Although three randomized controlled trials were included (Park et al., 2016 [25]; Velasco-Ortega et al., 2021 [26]; Dogan et al., 2017 [30]) the majority of the evidence is derived from observational or lower-quality studies, which are more susceptible to bias and reduce the overall strength and reliability of the conclusions. Another important limitation is the lack of a standardized HA formulation—regarding molecular weight, cross-linking degree, purity, or concentration—which makes it difficult to establish clear and reproducible clinical guidelines. Future studies should systematically report the range of HA concentrations used, as this may significantly influence clinical outcomes.

Furthermore, some of the included studies primarily focused on cartilage regeneration rather than bone healing, which may reduce the relevance of the findings for orthopedic and dental applications. Lastly, there is a marked absence of RCTs specifically investigating the use of HA in minimally invasive foot and ankle surgery. This represents a critical gap in the literature and underscores the need for high-quality, well-designed clinical trials that address this specific surgical context.
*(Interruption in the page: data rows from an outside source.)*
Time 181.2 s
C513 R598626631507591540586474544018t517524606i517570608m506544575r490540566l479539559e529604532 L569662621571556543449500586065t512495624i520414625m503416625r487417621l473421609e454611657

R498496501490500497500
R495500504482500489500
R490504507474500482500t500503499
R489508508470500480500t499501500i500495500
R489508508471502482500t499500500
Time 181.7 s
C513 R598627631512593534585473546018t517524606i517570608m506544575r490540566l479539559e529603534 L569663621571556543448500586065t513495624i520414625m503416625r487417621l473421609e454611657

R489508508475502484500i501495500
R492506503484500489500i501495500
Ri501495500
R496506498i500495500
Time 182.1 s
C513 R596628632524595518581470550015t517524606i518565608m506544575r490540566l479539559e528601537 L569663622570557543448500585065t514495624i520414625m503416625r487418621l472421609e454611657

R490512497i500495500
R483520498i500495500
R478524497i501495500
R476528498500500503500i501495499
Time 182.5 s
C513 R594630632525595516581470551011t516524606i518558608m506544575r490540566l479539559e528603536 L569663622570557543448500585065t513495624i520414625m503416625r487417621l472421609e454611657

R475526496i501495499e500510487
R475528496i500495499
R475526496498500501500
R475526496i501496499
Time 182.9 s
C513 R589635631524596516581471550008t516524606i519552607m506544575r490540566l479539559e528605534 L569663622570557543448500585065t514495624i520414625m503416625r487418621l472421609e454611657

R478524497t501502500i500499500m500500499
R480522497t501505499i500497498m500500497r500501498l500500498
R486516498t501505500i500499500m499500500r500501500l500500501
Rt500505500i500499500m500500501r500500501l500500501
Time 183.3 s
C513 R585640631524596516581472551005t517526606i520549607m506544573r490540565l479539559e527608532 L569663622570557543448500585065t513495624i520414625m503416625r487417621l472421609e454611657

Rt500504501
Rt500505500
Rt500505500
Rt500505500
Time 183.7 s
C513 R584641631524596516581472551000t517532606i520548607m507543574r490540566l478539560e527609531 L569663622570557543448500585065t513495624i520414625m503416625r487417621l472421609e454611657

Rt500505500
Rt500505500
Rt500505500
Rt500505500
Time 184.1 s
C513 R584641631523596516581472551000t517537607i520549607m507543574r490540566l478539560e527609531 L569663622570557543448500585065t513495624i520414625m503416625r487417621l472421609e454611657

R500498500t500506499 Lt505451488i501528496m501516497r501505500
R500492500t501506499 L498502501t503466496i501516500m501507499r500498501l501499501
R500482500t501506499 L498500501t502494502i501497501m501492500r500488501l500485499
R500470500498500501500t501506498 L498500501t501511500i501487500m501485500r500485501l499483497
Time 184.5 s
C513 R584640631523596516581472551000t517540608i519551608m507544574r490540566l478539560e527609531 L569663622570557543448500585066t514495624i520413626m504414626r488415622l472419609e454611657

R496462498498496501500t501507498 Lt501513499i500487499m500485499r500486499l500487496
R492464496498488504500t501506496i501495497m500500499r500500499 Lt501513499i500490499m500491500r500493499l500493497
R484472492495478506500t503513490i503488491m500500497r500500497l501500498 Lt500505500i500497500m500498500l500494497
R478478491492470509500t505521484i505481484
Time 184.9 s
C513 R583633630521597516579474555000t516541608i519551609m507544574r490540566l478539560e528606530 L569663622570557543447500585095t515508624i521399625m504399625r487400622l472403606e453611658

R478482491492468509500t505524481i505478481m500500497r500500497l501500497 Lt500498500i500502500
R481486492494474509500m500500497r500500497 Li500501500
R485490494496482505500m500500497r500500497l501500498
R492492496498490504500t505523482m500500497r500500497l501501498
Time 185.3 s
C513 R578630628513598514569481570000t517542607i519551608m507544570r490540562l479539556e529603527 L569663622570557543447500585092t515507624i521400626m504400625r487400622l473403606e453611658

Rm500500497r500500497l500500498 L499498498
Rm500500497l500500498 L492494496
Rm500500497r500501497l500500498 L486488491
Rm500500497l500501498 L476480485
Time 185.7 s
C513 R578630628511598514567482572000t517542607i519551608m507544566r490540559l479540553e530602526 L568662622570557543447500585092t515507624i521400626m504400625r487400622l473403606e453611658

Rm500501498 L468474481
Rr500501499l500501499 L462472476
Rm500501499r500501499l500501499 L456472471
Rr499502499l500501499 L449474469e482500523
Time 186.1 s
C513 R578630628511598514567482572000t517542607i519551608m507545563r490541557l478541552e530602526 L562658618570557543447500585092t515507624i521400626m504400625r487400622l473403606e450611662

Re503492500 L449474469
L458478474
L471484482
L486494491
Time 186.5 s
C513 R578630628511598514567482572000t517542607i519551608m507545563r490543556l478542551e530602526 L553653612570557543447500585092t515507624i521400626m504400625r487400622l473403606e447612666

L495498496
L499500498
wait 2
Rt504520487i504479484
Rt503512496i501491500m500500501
4.2. Implications for Practice, Policy, and Future Research

The findings of this review suggest that HA, especially when combined with biomaterials or stem cells, holds significant potential for enhancing bone regeneration and fracture healing. Clinically, this could lead to the development of new HA-based treatments tailored for use in minimally invasive surgical procedures, reducing recovery times and improving patient outcomes. From a policy perspective, the integration of HA into standard bone healing protocols may warrant evaluation through cost-effectiveness analyses and clinical guidelines.

However, a notable gap remains in the literature regarding the specific application of HA in minimally invasive foot and ankle surgeries. To date, no high-quality randomized controlled trials (RCTs) have directly assessed the role of HA in enhancing bone consolidation following MIS foot osteotomies. This underscores the need for targeted research in this area. We propose the design of a multicenter, randomized controlled trial comparing standard postoperative care with and without the adjunctive use of HA in patients undergoing MIS distal metatarsal osteotomies. Primary outcomes should include time to radiographic consolidation, postoperative pain (e.g., via VAS), and functional recovery (e.g., AOFAS score) at 6 and 12 weeks postoperatively. Such a study could provide high-level evidence to inform clinical guidelines and optimize patient care in foot and ankle surgery.

5. Conclusions

In conclusion, although HA demonstrates strong potential in bone regeneration, continued research is necessary to establish standardized protocols and determine the most effective combinations of biomolecules and delivery formats. In particular, its potential applications in podiatric surgery, especially for minimally invasive techniques, warrant further investigation, given the growing interest in biologically enhanced interventions within this field. Future controlled clinical trials with consistent study designs will be essential to validate these preliminary findings and to define the precise clinical indications for the use of HA in modern podiatric and orthopedic surgical practice.